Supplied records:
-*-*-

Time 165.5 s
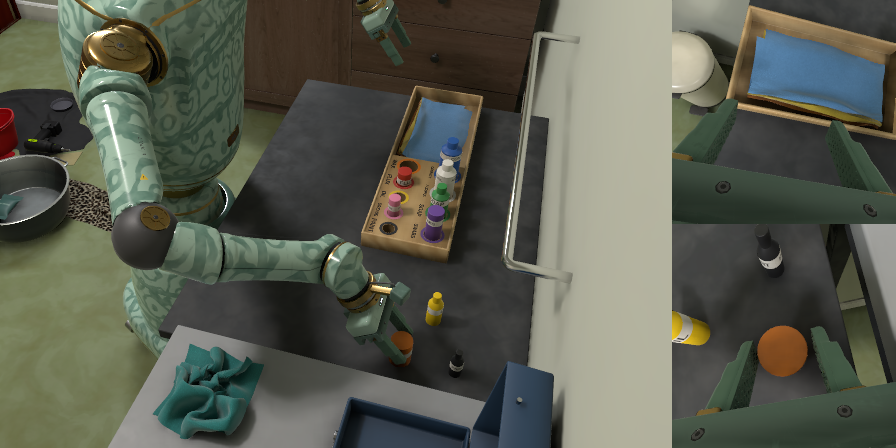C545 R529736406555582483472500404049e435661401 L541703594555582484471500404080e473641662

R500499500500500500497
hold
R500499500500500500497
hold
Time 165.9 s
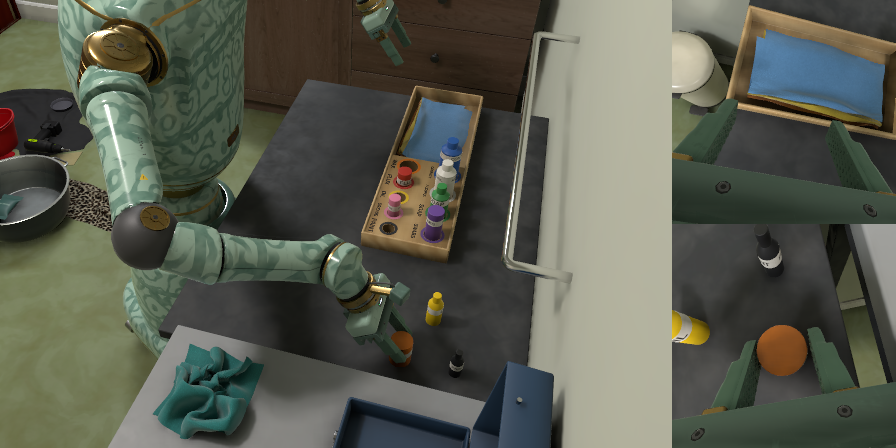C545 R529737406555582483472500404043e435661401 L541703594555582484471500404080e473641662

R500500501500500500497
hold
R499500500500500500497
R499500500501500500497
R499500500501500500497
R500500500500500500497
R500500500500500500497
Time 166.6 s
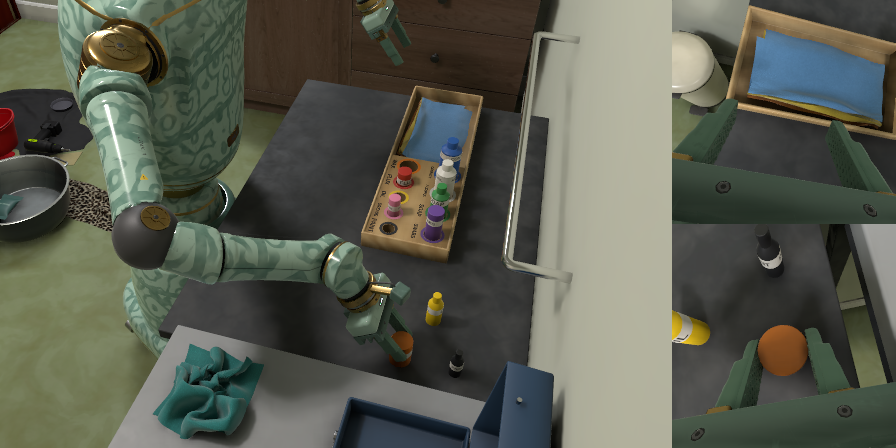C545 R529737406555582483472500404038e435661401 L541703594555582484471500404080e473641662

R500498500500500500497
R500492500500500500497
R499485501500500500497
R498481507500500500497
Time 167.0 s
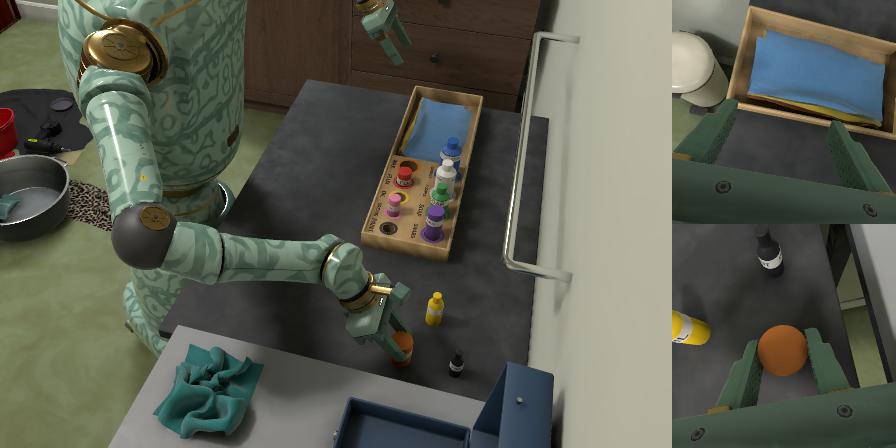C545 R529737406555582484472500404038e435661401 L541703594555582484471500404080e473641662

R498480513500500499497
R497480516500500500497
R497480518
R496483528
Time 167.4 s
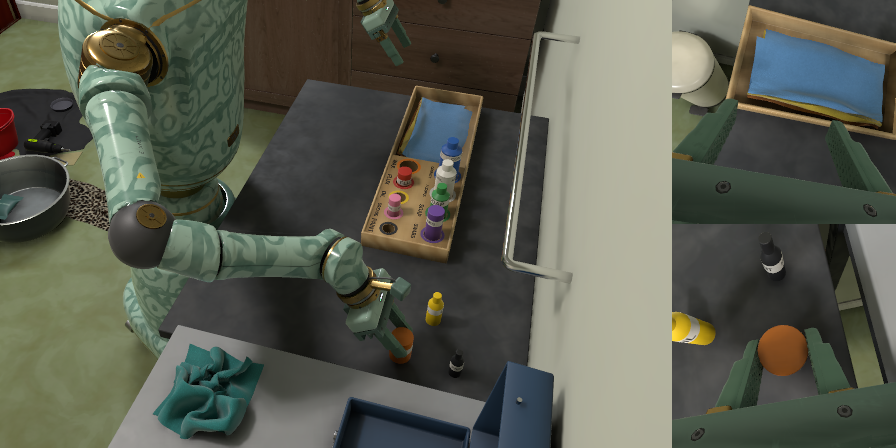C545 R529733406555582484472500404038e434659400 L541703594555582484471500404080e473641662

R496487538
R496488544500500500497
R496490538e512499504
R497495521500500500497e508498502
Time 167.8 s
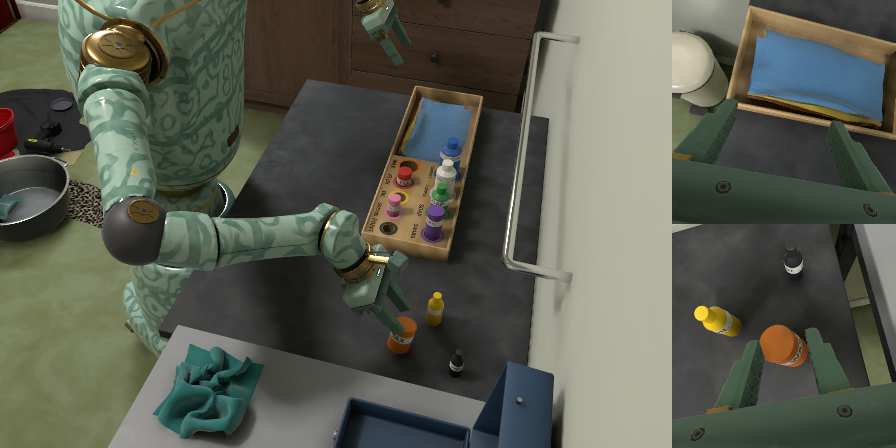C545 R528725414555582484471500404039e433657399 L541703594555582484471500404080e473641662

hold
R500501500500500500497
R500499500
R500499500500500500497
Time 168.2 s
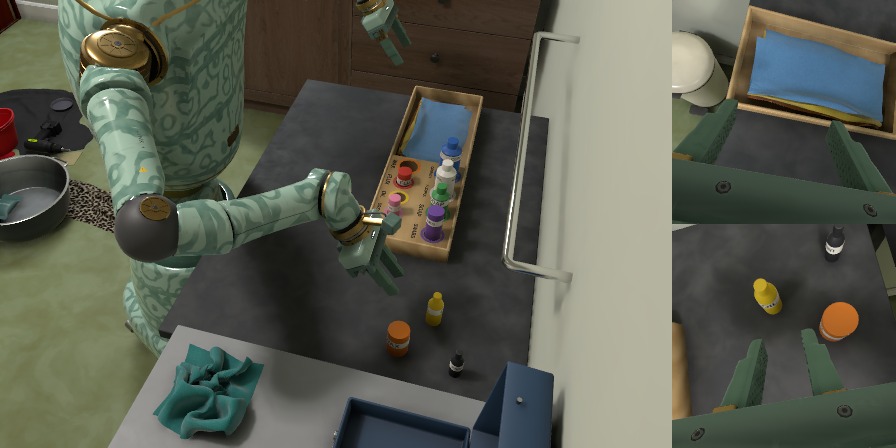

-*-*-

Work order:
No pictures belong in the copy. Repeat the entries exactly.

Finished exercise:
Time 165.5 s
C545 R529736406555582483472500404049e435661401 L541703594555582484471500404080e473641662

R500499500500500500497
hold
R500499500500500500497
hold
Time 165.9 s
C545 R529737406555582483472500404043e435661401 L541703594555582484471500404080e473641662

R500500501500500500497
hold
R499500500500500500497
R499500500501500500497
R499500500501500500497
R500500500500500500497
R500500500500500500497
Time 166.6 s
C545 R529737406555582483472500404038e435661401 L541703594555582484471500404080e473641662

R500498500500500500497
R500492500500500500497
R499485501500500500497
R498481507500500500497
Time 167.0 s
C545 R529737406555582484472500404038e435661401 L541703594555582484471500404080e473641662

R498480513500500499497
R497480516500500500497
R497480518
R496483528
Time 167.4 s
C545 R529733406555582484472500404038e434659400 L541703594555582484471500404080e473641662

R496487538
R496488544500500500497
R496490538e512499504
R497495521500500500497e508498502
Time 167.8 s
C545 R528725414555582484471500404039e433657399 L541703594555582484471500404080e473641662

hold
R500501500500500500497
R500499500
R500499500500500500497
Time 168.2 s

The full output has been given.